Adding further evidence of the growing prevalence of mobile viewers is a recent Ray Morgan poll that showed that approximately 1.2 million Australians (six percent of the population) no longer watch live broadcast TV, preferring instead to stream content when it suits them.

This trend also seems to be evident on this side of the ditch, with TVNZ’s recent statistics showing strong growth of mobile audiences. 

Megan Richards, TVNZ Communication Manager, says that in the last two months mobile devices have made up a total of 38 percent of all content streamed. “The takeup of mobile device streaming has been quite spectacular. For the first month following the introduction of the App on iOS, there was a 70% increase year on year.”  

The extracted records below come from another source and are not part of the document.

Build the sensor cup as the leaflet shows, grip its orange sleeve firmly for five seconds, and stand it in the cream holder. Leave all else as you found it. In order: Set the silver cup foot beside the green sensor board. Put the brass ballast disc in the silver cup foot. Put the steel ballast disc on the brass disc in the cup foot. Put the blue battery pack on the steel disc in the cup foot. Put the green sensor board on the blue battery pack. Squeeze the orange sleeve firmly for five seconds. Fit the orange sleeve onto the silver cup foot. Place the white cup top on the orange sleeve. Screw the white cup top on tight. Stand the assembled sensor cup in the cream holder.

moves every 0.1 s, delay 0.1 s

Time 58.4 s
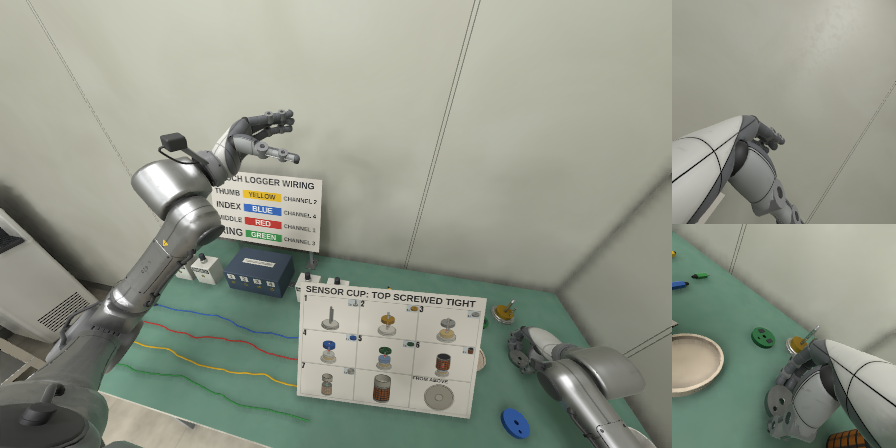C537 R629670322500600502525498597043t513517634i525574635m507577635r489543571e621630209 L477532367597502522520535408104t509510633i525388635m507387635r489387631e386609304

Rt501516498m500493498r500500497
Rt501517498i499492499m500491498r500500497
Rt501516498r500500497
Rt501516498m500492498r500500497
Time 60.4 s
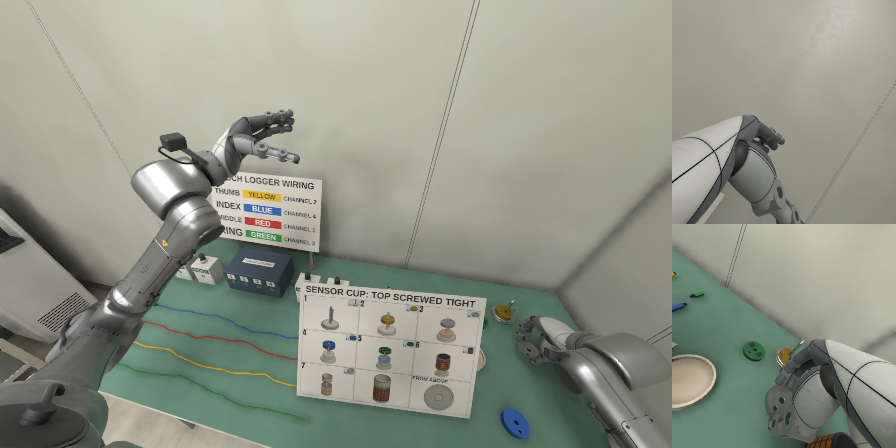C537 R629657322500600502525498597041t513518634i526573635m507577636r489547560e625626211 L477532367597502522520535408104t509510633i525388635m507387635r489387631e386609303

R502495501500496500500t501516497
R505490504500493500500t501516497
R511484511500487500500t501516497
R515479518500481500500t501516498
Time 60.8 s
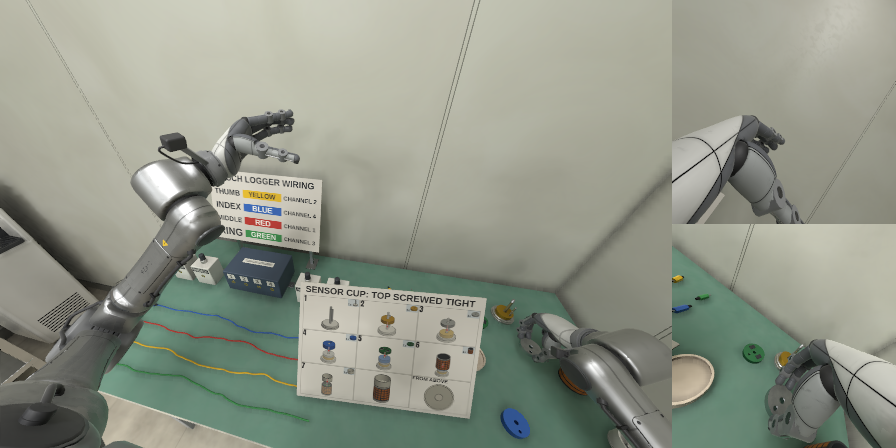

“September, October and November have been record months for us on Ondemand, with more than one million streams across all platforms. November finished with more than 4.3 million streams, which is an increase of 109% over the same month last year,” she adds.

While these results are impressive, Sky’s situation is complicated because it is based on a subscriber model, which could lend itself to abuse in the mobile world.

Since the app can be used on two mobile devices with the same password at the same time, it significantly increases the likelihood of account detail sharing.  

In August, Sky’s head of corporate comms Kirsty Way told StopPress that the broadcaster is aware that people are using the online-based service iSky unfairly and they were looking for “ways to close this loophole.”

If anything, the new app would, in theory, open up the loophole further by making it easier for Sky members to share their details with friends and family members. And this problem is exacerbated by the recent increase of broadband caps, which means that viewers can download more content without incurring any additional charges from service providers. To counter this problem, Sky has limited the number mobile devices that can be registered via the app on a single account to two. 

But this still leaves a question mark regarding the longevity of multiroom, in the sense that an HDMI cable can now be used to connect a mobile device to a television, thereby removing the need to pay the subscription fees for an additional decoder.